Without using a calculator, computer or tables find the exact
values of cos36cos72 and also cos36 - cos72.
Show that the arithmetic mean, geometric mean and harmonic mean of
a and b can be the lengths of the sides of a right-angles triangle
if and only if a = bx^3, where x is the Golden Ratio.
Three triangles ABC, CBD and ABD (where D is a point on AC) are all
isosceles. Find all the angles. Prove that the ratio of AB to BC is
equal to the golden ratio.
There are some side trips to explore properties of the Fibonacci numbers which are not essential for the main voyage of discovery. You can take these side trips if you have time or maybe return to them later.
Now divide each term by the term before it and keep doing this for say 13 terms or more. What do you notice?
Set up a spreadsheet like the one illustrated.

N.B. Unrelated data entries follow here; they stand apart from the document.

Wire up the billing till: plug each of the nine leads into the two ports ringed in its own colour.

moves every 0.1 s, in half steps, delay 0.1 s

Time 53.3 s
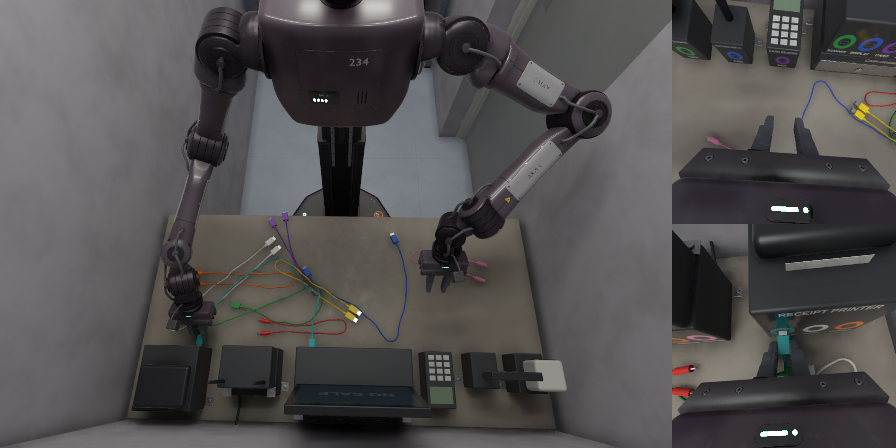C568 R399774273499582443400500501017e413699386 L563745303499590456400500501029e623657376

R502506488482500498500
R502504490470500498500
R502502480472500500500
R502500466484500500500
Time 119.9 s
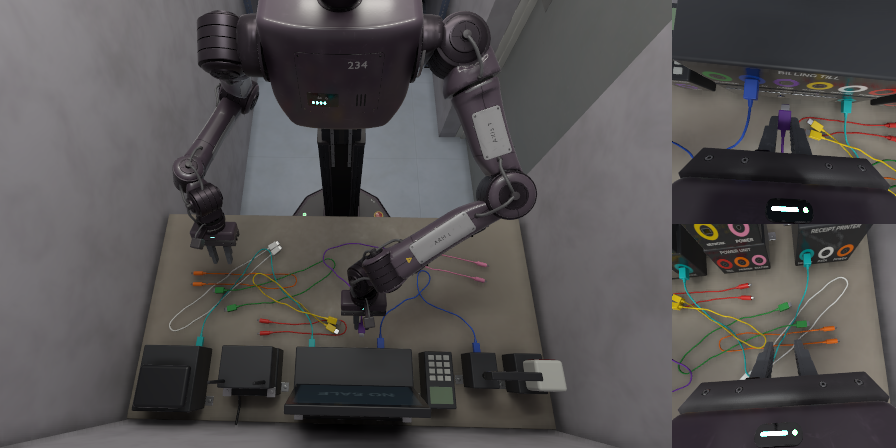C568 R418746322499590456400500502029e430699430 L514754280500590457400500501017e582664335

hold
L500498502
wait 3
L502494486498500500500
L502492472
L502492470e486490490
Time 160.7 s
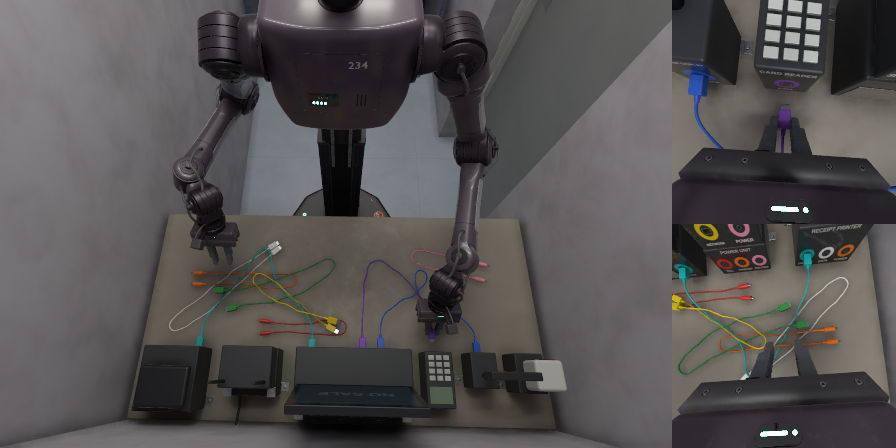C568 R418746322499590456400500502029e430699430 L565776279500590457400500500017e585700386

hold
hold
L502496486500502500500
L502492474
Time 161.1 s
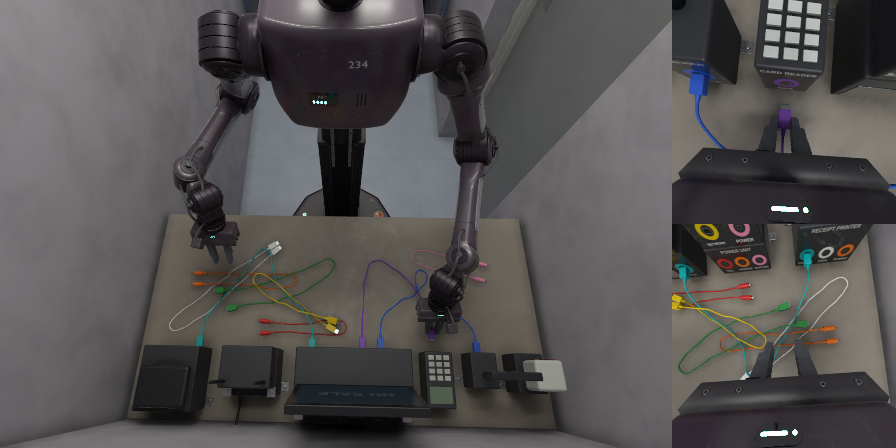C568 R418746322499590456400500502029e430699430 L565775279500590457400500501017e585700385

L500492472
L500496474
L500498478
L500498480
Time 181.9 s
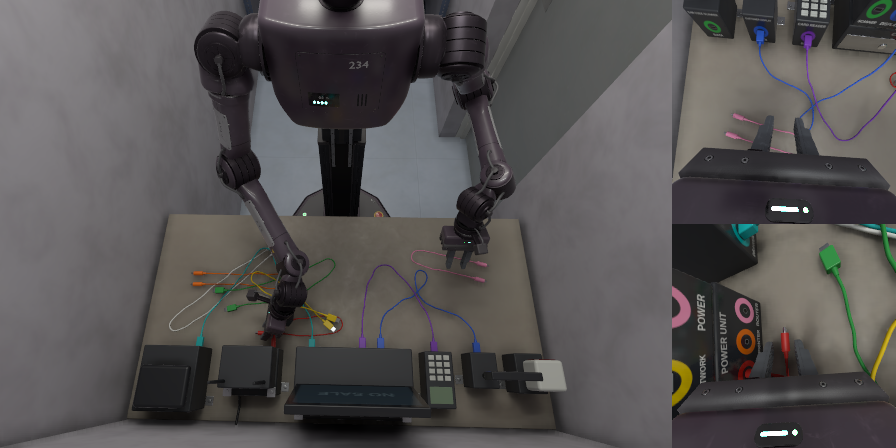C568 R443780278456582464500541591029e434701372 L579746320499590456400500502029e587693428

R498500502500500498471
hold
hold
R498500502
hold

One cell in the spreadsheet is outlined and you can see that the formula '=A3+A4' has been defined for that cell. The Fibonacci sequence has been produced by copying the formula down the column. In your spreadsheet change the first two terms to any values you choose. What happens to the sequence? What happens to the ratio of successive terms?
You will find that, whatever the first two terms in the sequence, the ratio of successive terms quickly approaches a constant value. A later challenge in this trail leads to a proof that this value is the golden ratio.

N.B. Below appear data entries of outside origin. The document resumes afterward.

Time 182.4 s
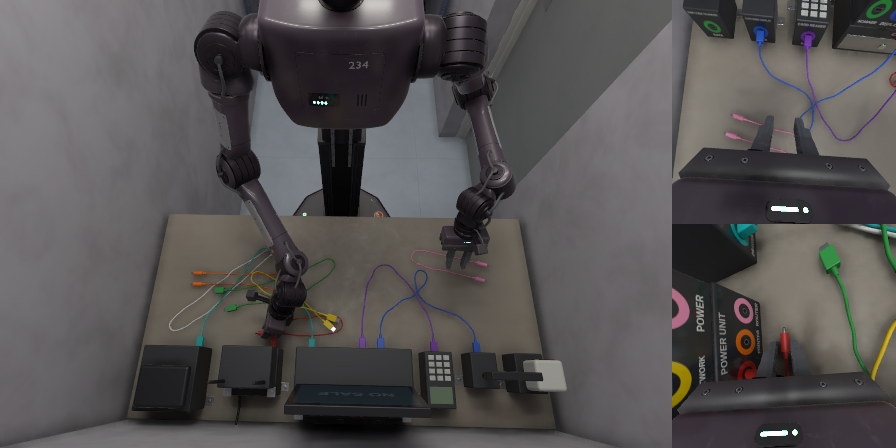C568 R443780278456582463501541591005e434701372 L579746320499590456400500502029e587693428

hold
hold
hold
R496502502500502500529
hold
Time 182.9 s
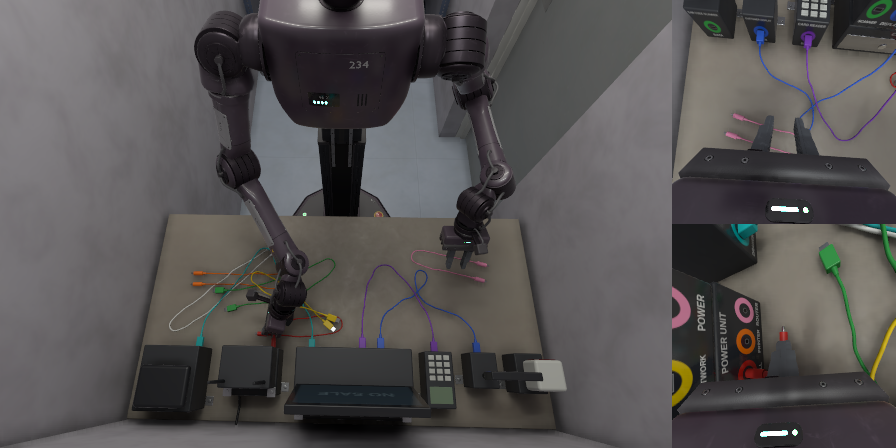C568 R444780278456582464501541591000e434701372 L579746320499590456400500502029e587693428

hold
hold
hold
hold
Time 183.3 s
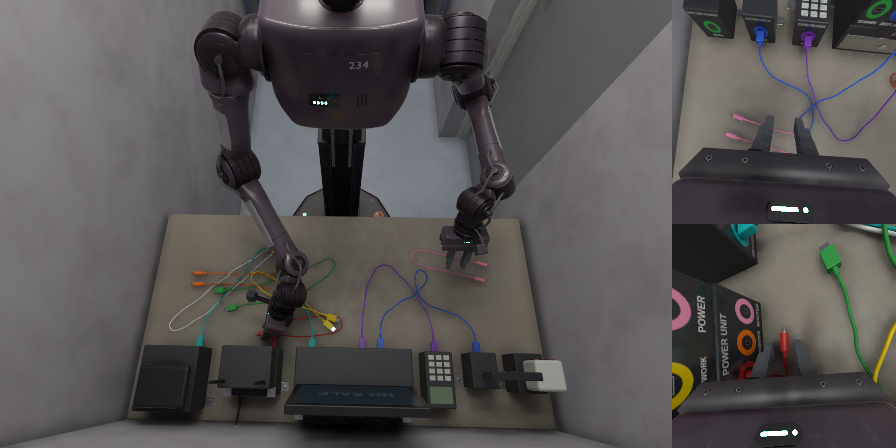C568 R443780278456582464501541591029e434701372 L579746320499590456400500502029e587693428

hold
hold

Imagine drawing these rectangles on a large tiled courtyard so that you can go on making bigger and bigger rectangles. Notice that the sides of these rectangles are the Fibonacci numbers and as you draw bigger rectangles they get closer in proportions to the Golden Rectangle.

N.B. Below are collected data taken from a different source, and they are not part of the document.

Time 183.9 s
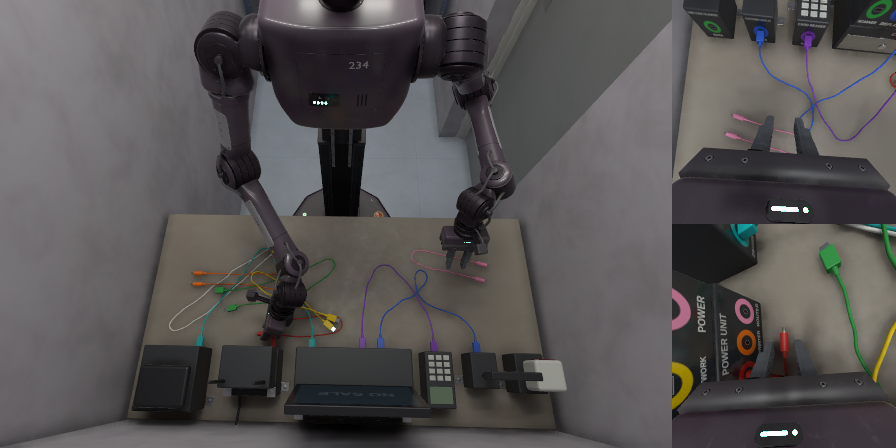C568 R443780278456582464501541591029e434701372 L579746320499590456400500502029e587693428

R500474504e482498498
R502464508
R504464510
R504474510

Now draw a spiral starting in the bottom left hand corner of the unit square on the left; draw a smoothly curving arc to the opposite corner of the square, move into and across the next square in a smoothly curving arc, and so on across each square. This is called a logarithmic spiral.
In a section of a Nautilus shell, in the arrangements of seeds on flower heads and in the segments of a pine cone we can see similar spirals.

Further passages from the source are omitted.